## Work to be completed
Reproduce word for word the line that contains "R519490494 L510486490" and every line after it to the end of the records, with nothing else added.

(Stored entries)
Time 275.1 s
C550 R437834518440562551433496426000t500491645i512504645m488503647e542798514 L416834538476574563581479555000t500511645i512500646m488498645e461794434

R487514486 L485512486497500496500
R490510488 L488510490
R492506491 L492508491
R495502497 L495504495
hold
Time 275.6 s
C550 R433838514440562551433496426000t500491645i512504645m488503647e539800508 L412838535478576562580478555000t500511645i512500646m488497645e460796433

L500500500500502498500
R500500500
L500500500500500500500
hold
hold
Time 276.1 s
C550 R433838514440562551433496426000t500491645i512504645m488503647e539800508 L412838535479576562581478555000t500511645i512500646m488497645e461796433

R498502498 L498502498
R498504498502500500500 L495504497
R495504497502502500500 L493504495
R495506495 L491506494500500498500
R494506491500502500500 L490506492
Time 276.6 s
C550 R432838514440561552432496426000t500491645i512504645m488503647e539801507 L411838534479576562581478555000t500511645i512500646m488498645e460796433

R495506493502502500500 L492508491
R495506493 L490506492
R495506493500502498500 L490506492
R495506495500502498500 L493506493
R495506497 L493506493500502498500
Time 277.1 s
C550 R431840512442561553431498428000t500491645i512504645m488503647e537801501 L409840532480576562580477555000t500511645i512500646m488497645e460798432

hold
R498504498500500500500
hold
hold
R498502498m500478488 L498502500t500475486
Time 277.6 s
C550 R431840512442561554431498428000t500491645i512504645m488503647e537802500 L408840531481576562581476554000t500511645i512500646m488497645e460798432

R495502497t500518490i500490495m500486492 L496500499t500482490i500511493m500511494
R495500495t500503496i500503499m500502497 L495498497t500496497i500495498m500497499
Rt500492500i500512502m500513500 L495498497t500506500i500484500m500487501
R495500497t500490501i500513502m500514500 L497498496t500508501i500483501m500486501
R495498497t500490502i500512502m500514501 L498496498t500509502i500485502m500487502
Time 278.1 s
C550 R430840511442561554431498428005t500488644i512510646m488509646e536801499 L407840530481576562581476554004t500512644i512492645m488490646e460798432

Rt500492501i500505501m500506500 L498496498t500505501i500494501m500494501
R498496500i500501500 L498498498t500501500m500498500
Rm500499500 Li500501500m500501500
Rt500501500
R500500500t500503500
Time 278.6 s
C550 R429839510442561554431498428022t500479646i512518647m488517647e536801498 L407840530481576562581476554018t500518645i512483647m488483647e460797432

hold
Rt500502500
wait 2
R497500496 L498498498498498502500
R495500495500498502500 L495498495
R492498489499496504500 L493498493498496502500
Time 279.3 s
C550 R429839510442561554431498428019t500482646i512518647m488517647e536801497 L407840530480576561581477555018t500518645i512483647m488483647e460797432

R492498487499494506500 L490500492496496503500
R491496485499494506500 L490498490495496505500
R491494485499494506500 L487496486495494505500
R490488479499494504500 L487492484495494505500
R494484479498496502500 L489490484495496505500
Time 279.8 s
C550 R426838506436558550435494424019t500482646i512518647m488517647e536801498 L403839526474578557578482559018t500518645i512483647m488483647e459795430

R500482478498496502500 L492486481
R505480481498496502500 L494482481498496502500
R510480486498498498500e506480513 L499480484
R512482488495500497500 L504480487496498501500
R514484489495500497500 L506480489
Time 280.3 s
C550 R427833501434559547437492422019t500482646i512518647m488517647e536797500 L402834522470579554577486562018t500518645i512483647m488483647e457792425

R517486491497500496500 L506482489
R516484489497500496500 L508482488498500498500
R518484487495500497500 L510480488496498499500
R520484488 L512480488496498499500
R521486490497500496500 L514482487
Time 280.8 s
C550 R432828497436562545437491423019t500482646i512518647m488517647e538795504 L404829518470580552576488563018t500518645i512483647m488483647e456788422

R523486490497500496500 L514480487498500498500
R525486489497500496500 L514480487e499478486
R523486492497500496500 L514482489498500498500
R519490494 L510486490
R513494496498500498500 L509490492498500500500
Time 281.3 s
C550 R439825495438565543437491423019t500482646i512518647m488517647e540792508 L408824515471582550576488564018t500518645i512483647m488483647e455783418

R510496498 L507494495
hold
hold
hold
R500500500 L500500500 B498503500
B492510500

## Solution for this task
R519490494 L510486490
R513494496498500498500 L509490492498500500500
Time 281.3 s
C550 R439825495438565543437491423019t500482646i512518647m488517647e540792508 L408824515471582550576488564018t500518645i512483647m488483647e455783418

R510496498 L507494495
hold
hold
hold
R500500500 L500500500 B498503500
B492510500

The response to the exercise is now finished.